Limited leave may be granted to facilitate further medical treatment or a period of recovery, refer to this table for a guide Download this table. Leave will be granted for 30 months and will usually allow the applicant to work and claim benefits. HOWEVER, this leave does not usually lead to a grant of ILR unless the condition/injury significantly worsens. You may be able to apply for a further period of leave after the 30 months if there is evidence to show that the injury/condition has not improved and further treatment is required, but if you wish to remain here and for your time to start counting towards ILR you are advised to switch onto the 10 year route instead.
Unfortunately, there is no longer discretion within the Armed Forces rules for leave to be granted if your injury or condition is not attributable to your Service, however, the Home Office have agreed to a flexible approach on a case-by-case basis. Any such application will be considered ‘outside the rules’ on a 10 year route to settlement.
Your eligibility to remain here is likely to depend on your personal circumstances e.g. if you have any British children, the time you have served for and lived in the UK for, the prognosis of the injury/condition and the situation in your home country with regards to continued treatment. Download this table, which gives some indication of the likelihood of success depending on the injury and length of time served. You will need to submit a covering letter with full details. Please contact the F&C team who can provide further information.
Recruits discharging during training, who weren’t previously resident in the UK, are very unlikely to meet the criteria to remain here unless there are exceptional circumstances. In most cases an application for leave to remain will be refused and you will be given a ‘Notice of liability for removal’ which may only grant you a week to leave the UK voluntarily. If you do not leave the UK voluntarily your ability to re-enter in the future will be affected.
Switching onto a work or student visa – it may be possible to switch if you make an application prior to your exempt stamp being cancelled. However strict requirements will need to be met. See https://www.gov.uk/browse/visas-immigration/student-visas or https://www.gov.uk/browse/visas-immigration/work-visas
You will need to seek alternative immigration advice about these routes as the AFF F&C team is not able to provide advise. Use this website to find regulated immigration advisors who may be able to assist.
Although each case is different, it is not usually within our remit to provide individual assistance to soldiers who are discharging with less than four years’ Service. These cases can require a lot of complex casework and may require a Level 3 caseworker if the application is refused. If you contact us we can give you some general advice and can refer you to an immigration advisor.
F&C soldiers who wish to stay at the Services Cotswold Centre throughout the discharge process need to show that they have the funds to make the necessary applications for ILR, as well as the funds to pay for their stay until ILR is issued and benefits can be applied for.
Unfortunately, if you cannot prove that you have the necessary funds, you may not be eligible to stay.

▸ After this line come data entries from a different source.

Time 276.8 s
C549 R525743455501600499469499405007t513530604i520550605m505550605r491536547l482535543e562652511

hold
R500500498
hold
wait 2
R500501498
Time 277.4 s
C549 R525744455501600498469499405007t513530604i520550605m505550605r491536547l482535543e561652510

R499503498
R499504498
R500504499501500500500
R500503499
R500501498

The Services Cotswold Centre is keen to avoid circumstances in which an F&C family is unable to apply for ILR within 28 days of discharge, then become ‘overstayers’ and have to leave the UK.

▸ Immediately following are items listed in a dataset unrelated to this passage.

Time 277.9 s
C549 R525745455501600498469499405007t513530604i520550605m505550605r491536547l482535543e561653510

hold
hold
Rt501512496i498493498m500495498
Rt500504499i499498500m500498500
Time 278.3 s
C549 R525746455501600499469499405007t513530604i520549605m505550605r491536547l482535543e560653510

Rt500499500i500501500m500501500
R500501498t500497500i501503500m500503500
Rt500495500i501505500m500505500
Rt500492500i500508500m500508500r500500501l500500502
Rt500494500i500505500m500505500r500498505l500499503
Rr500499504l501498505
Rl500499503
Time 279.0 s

The Services Cotswold Centre has a small but dedicated team, who will assist you in the transition to civilian life. They will assist with ILR applications and with applications for relevant benefits. They are also able to offer advice to families applying for social housing.
The Services Cotswold Centre has a limited number of properties, which are in great demand. They are primarily a transit facility for serving personnel and their families, which may on occasion mean they are unable to accommodate personnel who leave the Service.
You should speak to your unit welfare staff if you are interested in using this facility.